I had a similar challenge in using FuzzyWuzzy to compare one list of names to another list of names to identify matches between the lists. The FuzzyWuzzy token_set_ratio scorer didn't work for me because, to use your example, comparing "DANIEL CARTWRIGHT" to "DANIEL WILLIAM CARTWRIGHT" and "DANIEL WILLIAM CARTWRIGHT" to "DANIEL WILLIAM CARTWRIGHT" (partial match of 2 of 3 words vs. identity match of 3 of 3 words) both yield a 100% score. For me, a match of 3 words needed to score higher than a match of 2 of 3.
I ended up using nltk in a Bag-of-Words-like approach. The algorithm in the code below converts multi-word names to lists of distinct words (tokens) and counts matches of words in one list against the other and normalizes the counts to the numbers of words in each list. Because True = 1 and False = 0, a sum() over testing whether an element is in a list works nicely to count the elements of one list in another list.

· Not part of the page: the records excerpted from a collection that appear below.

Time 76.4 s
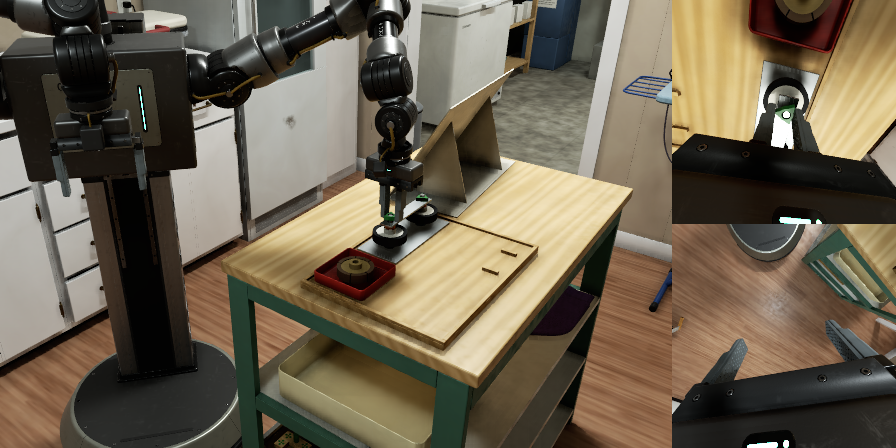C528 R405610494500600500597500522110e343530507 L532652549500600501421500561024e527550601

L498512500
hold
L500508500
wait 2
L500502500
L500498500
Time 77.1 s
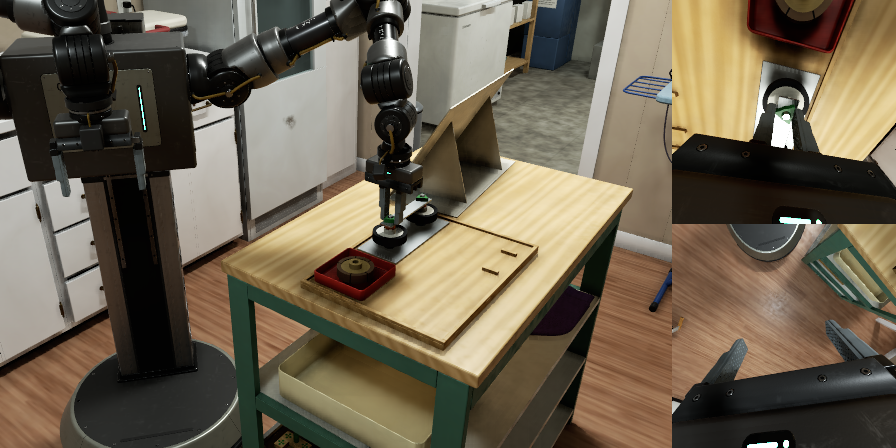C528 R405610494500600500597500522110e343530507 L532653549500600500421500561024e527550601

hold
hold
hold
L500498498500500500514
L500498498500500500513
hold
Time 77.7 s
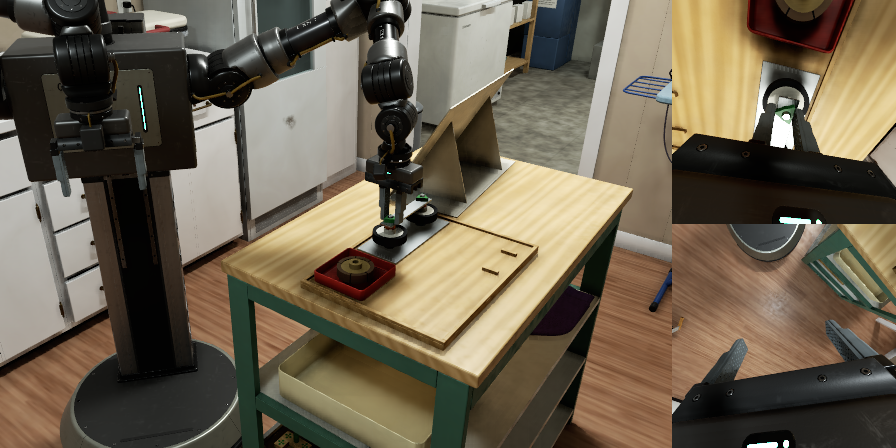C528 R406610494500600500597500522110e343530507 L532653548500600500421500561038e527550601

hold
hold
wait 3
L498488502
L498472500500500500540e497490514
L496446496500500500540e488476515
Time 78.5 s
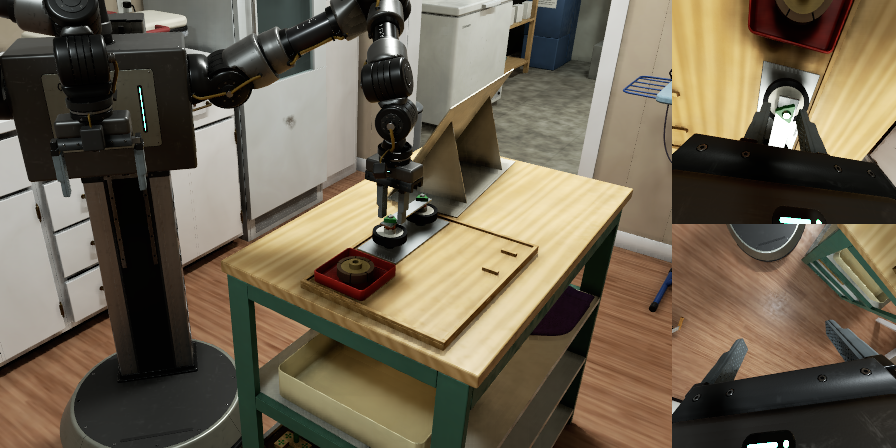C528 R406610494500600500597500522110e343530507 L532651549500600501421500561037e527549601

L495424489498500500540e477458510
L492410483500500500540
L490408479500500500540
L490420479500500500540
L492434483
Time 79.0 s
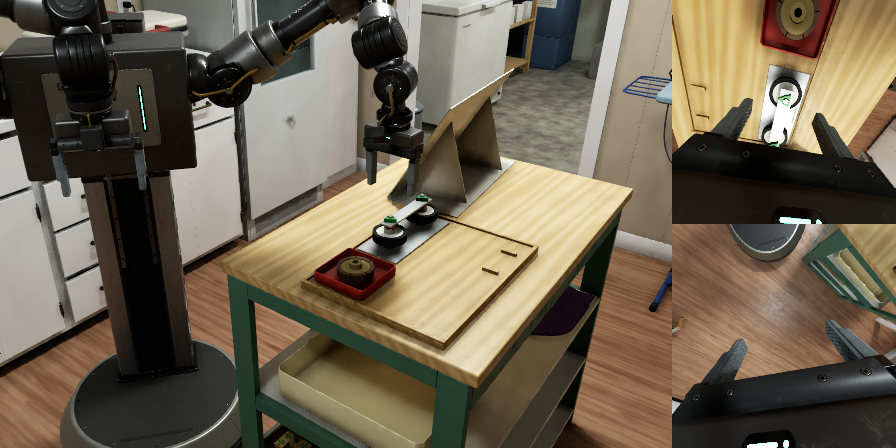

An identity match of all words scores 1 (100%). Scoring for your comparisons works out as follows:
DANIEL CARTWRIGHT vs. DANIEL WILLIAM CARTWRIGHT = (2/2 + 2/3)/2 = (5/3)/2 = 0.83
DANIEL CARTWRIGHT vs. DAVID CARTWRIGHT = (1/2 + 1/2)/2 = 1/2 = 0.5
Note that my method ignores word order, which wasn't needed in my case.
import nltk
s1 = 'DANIEL CARTWRIGHT'
s2 = ['DANIEL WILLIAM CARTWRIGHT', 'DAVID CARTWRIGHT']
def myScore(lst1, lst2):
# calculate score for comparing lists of words
c = sum(el in lst1 for el in lst2)
if (len(lst1) == 0 or len(lst2) == 0):
retval = 0.0
else:
retval = 0.5 * (c/len(lst1) + c/len(lst2))
return retval
tokens1 = nltk.word_tokenize(s1)
for s in s2:
tokens2 = nltk.word_tokenize(s)
score = myScore(tokens1, tokens2)
print(' vs. '.join([s1, s]), ":", str(score))
Output:
DANIEL CARTWRIGHT vs. DANIEL WILLIAM CARTWRIGHT : 0.8333333333333333
DANIEL CARTWRIGHT vs. DAVID CARTWRIGHT : 0.5